Comme le fait à juste titre remarquer l’employeur, la rechute lui a été notifiée par courrier du 28 mai 2021 avant que ne lui soit informé du taux d’IPP.
Néanmoins, il ne peut être reproché à la caisse aucun manquement au principe du contradictoire. Elle a bien notifié l’accusé de réception du certificat médical de rechute à la société [10] et l’a informée qu’elle disposait de 10 jours francs à partir de la réception de ce certificat médical pour présenter des observations motivées, ce qu’elle n’a pas fait. À cette occasion, la société pouvait assurément attirer l’attention de la caisse sur l’existence d’une rechute, alors qu’elle n’avait pas connaissance de la consolidation ou de la guérison de l’état de santé de sa salariée, et demander des explications. Elle n’en a rien fait. En tout état de cause, il ne peut être reproché aucun manquement de la caisse à ce sujet. Elle s’est parfaitement conformée aux dispositions précitées de l’article R. 441 ' 16 du code de la sécurité sociale. De même, aucun texte ne prévoit la notification à l’employeur de l’avis du médecin-conseil. En ne formulant aucune réserve motivée, l’employeur s’est privé de la possibilité que le médecin-conseil adresse un questionnaire médical à la victime.

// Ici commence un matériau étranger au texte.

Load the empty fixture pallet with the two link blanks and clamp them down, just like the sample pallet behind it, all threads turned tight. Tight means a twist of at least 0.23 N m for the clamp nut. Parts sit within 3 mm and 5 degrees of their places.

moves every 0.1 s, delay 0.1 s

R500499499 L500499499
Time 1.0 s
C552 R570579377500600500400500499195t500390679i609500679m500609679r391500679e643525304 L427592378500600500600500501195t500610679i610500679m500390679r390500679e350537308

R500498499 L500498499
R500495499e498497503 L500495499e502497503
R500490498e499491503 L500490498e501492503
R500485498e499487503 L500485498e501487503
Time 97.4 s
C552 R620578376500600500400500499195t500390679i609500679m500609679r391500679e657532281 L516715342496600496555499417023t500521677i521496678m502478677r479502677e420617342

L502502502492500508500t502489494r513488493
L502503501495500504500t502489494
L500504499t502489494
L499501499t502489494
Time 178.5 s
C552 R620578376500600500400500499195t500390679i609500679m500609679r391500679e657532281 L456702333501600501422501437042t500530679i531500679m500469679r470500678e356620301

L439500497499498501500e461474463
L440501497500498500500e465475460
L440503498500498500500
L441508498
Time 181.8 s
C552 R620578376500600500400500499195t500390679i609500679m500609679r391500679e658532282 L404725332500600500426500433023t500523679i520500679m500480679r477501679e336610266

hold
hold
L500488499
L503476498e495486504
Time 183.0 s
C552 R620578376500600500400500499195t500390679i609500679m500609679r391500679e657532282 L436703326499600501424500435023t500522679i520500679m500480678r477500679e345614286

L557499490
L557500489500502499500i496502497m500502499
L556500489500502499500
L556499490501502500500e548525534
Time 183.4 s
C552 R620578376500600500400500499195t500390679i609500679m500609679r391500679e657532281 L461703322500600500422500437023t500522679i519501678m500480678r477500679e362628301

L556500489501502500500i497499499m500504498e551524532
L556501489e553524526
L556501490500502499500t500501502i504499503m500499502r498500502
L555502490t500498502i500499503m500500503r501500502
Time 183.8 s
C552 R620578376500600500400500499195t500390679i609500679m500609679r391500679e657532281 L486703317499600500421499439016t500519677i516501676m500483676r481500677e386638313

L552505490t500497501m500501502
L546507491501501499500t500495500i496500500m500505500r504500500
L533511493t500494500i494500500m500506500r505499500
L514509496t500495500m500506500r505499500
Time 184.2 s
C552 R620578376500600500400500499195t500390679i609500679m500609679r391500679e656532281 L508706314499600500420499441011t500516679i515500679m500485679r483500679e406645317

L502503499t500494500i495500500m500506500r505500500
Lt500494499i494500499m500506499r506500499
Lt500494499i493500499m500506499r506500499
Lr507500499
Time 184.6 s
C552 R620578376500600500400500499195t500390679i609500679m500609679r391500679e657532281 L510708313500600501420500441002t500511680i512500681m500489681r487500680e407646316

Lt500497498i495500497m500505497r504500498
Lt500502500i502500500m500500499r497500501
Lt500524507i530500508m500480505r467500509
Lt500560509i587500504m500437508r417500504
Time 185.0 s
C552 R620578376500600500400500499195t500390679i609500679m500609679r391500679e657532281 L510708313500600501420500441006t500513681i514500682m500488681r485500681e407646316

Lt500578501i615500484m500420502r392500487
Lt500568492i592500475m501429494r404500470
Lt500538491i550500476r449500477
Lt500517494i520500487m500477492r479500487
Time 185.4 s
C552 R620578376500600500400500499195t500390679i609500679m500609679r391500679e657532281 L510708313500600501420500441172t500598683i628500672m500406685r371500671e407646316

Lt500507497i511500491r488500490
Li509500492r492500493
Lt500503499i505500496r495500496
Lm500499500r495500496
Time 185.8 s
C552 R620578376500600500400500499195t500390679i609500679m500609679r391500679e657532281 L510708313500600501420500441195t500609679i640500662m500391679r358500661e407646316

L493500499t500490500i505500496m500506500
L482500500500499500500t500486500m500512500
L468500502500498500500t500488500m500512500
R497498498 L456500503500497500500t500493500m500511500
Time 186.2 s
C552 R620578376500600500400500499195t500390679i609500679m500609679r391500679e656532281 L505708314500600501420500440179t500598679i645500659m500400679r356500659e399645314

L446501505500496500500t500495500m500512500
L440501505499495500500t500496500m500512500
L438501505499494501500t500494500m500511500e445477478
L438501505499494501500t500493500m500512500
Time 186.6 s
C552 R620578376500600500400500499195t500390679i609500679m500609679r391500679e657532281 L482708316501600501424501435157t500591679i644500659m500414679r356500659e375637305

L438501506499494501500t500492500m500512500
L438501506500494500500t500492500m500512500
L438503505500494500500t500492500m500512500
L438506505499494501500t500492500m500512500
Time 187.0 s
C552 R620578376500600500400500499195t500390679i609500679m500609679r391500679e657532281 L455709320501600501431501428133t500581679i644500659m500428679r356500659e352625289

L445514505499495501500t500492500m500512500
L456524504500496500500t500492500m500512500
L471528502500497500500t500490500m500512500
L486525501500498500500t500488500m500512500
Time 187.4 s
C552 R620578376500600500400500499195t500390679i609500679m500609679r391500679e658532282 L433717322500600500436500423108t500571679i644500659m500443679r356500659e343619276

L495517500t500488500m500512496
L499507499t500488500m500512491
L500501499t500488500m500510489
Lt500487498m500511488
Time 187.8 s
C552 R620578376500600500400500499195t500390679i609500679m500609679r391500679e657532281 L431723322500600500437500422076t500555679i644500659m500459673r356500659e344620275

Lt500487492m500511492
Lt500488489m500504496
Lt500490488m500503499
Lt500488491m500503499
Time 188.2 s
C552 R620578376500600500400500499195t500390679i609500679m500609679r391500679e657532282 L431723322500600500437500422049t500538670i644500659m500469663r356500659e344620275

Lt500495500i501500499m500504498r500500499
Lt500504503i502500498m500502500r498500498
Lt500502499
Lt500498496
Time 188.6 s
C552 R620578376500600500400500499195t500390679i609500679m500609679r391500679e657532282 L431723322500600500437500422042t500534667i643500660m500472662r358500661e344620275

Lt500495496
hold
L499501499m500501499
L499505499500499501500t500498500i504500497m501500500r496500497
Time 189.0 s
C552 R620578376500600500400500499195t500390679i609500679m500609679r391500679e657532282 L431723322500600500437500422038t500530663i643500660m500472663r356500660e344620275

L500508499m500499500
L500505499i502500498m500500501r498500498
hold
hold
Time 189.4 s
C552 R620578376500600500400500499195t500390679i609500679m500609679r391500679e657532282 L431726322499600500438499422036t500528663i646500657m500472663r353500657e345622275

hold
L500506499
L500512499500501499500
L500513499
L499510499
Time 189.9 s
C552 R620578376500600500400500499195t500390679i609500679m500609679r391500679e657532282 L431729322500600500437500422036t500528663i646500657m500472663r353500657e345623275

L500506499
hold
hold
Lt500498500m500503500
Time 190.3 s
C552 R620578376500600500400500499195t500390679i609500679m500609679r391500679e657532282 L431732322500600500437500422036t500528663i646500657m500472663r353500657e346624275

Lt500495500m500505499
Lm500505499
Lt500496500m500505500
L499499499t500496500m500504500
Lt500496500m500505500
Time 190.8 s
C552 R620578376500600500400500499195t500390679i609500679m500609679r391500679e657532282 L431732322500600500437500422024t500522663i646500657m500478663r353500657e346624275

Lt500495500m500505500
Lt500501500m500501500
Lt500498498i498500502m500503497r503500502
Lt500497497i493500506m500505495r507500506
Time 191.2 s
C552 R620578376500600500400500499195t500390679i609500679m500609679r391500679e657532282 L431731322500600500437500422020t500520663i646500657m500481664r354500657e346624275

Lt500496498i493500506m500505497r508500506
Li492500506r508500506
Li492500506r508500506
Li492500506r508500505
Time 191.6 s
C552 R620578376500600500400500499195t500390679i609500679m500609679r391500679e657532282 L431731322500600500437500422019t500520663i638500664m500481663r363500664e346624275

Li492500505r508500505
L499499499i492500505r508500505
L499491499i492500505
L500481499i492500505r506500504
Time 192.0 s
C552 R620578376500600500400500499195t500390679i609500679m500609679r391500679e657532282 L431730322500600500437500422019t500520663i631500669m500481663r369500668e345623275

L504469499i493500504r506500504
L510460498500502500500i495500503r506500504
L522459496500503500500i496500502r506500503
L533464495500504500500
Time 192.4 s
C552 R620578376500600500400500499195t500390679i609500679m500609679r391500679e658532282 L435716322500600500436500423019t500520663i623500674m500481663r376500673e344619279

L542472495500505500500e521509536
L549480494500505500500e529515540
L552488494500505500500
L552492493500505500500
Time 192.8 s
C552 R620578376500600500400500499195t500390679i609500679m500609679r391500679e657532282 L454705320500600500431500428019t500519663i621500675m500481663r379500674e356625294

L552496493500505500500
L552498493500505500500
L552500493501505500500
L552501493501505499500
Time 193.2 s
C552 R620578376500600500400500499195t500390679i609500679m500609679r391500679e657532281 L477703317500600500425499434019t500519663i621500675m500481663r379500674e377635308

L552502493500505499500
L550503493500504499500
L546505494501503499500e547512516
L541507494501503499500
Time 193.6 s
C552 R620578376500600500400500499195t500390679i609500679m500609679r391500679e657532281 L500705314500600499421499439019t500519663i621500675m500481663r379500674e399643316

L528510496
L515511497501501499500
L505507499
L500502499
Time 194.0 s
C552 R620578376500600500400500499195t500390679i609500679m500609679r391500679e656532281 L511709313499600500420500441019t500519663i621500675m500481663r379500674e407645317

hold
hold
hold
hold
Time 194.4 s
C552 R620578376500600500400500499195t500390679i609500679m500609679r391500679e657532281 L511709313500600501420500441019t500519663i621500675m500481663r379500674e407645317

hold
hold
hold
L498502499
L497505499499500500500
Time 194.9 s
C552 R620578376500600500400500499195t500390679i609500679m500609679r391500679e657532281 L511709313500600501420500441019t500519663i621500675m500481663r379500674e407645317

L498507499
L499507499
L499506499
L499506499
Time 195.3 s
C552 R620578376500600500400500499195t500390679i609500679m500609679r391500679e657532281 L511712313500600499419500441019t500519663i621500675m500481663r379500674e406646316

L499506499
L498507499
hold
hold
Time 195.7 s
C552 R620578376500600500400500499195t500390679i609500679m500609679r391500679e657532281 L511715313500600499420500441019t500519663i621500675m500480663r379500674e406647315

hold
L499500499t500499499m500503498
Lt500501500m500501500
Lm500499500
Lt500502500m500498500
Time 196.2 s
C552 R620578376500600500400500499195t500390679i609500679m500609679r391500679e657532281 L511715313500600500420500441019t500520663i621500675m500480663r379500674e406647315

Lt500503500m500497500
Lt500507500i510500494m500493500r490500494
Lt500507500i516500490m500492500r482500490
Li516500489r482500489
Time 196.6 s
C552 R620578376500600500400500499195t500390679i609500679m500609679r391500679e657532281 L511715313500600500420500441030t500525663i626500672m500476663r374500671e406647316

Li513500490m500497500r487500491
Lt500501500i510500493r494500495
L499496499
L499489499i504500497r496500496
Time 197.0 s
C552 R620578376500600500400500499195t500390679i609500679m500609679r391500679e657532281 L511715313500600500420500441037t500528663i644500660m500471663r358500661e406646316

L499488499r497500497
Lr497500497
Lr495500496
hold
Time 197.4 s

Enfin, par courrier en date du 30 juin 2021, la caisse a informé l’employeur de l’avis favorable du médecin-conseil sur l’imputabilité à la maladie professionnelle du 20 juillet 2018 de la rechute du 19 mai 2021. Elle lui a donc notifié une décision de prise en charge avec information sur les délais de recours devant la commission médicale de recours amiable qui a bien été saisie par l’employeur.
Il résulte de l’ensemble de ces éléments qu’aucun des moyens soulevés par l’employeur ne peut être accueillis favorablement.
Le jugement est donc confirmé en toutes ses dispositions.
La société [5] est condamnée au paiement des dépens d’appel.
La demande qu’elle a présentée sur le fondement des dispositions de l’article 700 du code de procédure civile est rejetée.
PAR CES MOTIFS
La cour, statuant publiquement par arrêt contradictoire mis à disposition au greffe:
Confirme le jugement en toutes ses dispositions ;
Y ajoutant ;
Rejette la demande présentée par la SAS [5] venant aux droits de la SAS [10] sur le fondement des dispositions de l’article 700 du code de procédure civile ;
Condamne la SAS [5] venant aux droits de la SAS [10] aux dépens d’appel.